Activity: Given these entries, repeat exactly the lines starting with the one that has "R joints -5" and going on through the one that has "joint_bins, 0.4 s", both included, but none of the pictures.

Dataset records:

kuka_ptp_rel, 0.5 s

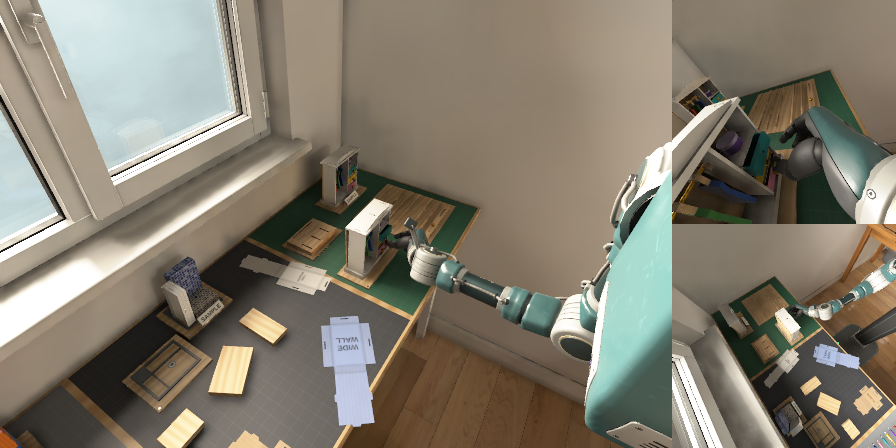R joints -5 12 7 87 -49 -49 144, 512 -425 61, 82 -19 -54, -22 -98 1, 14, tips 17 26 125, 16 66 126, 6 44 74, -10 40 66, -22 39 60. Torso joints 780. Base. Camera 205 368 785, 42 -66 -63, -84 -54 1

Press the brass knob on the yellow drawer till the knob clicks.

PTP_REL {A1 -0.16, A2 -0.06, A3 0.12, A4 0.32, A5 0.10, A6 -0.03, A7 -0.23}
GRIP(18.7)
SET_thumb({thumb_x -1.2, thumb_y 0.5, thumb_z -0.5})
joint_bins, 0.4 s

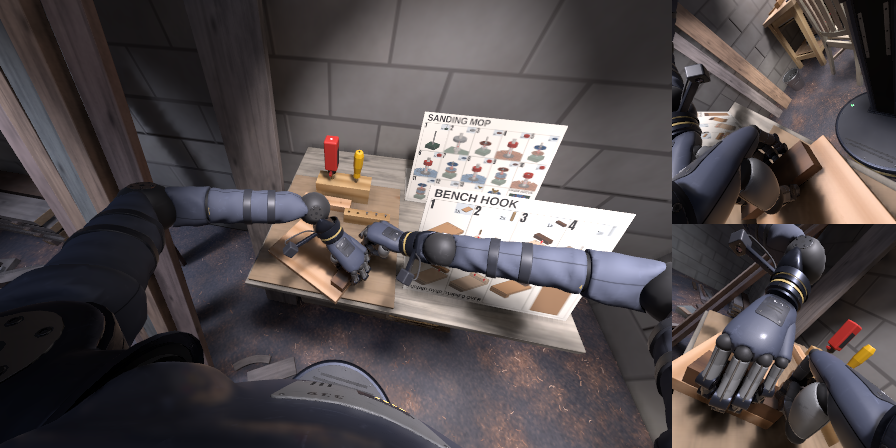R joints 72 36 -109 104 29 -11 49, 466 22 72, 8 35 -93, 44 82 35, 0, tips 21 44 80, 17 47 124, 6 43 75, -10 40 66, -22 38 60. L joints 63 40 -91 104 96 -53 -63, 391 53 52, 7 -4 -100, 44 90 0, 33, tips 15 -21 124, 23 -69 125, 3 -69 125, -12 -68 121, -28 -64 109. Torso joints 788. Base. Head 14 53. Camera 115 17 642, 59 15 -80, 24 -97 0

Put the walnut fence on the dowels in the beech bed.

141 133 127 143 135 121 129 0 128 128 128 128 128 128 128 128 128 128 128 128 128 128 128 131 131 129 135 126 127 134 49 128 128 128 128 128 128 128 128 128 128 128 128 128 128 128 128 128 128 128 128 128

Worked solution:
R joints -5 12 7 87 -49 -49 144, 512 -425 61, 82 -19 -54, -22 -98 1, 14, tips 17 26 125, 16 66 126, 6 44 74, -10 40 66, -22 39 60. Torso joints 780. Base. Camera 205 368 785, 42 -66 -63, -84 -54 1

Press the brass knob on the yellow drawer till the knob clicks.

PTP_REL {A1 -0.16, A2 -0.06, A3 0.12, A4 0.32, A5 0.10, A6 -0.03, A7 -0.23}
GRIP(18.7)
SET_thumb({thumb_x -1.2, thumb_y 0.5, thumb_z -0.5})
joint_bins, 0.4 s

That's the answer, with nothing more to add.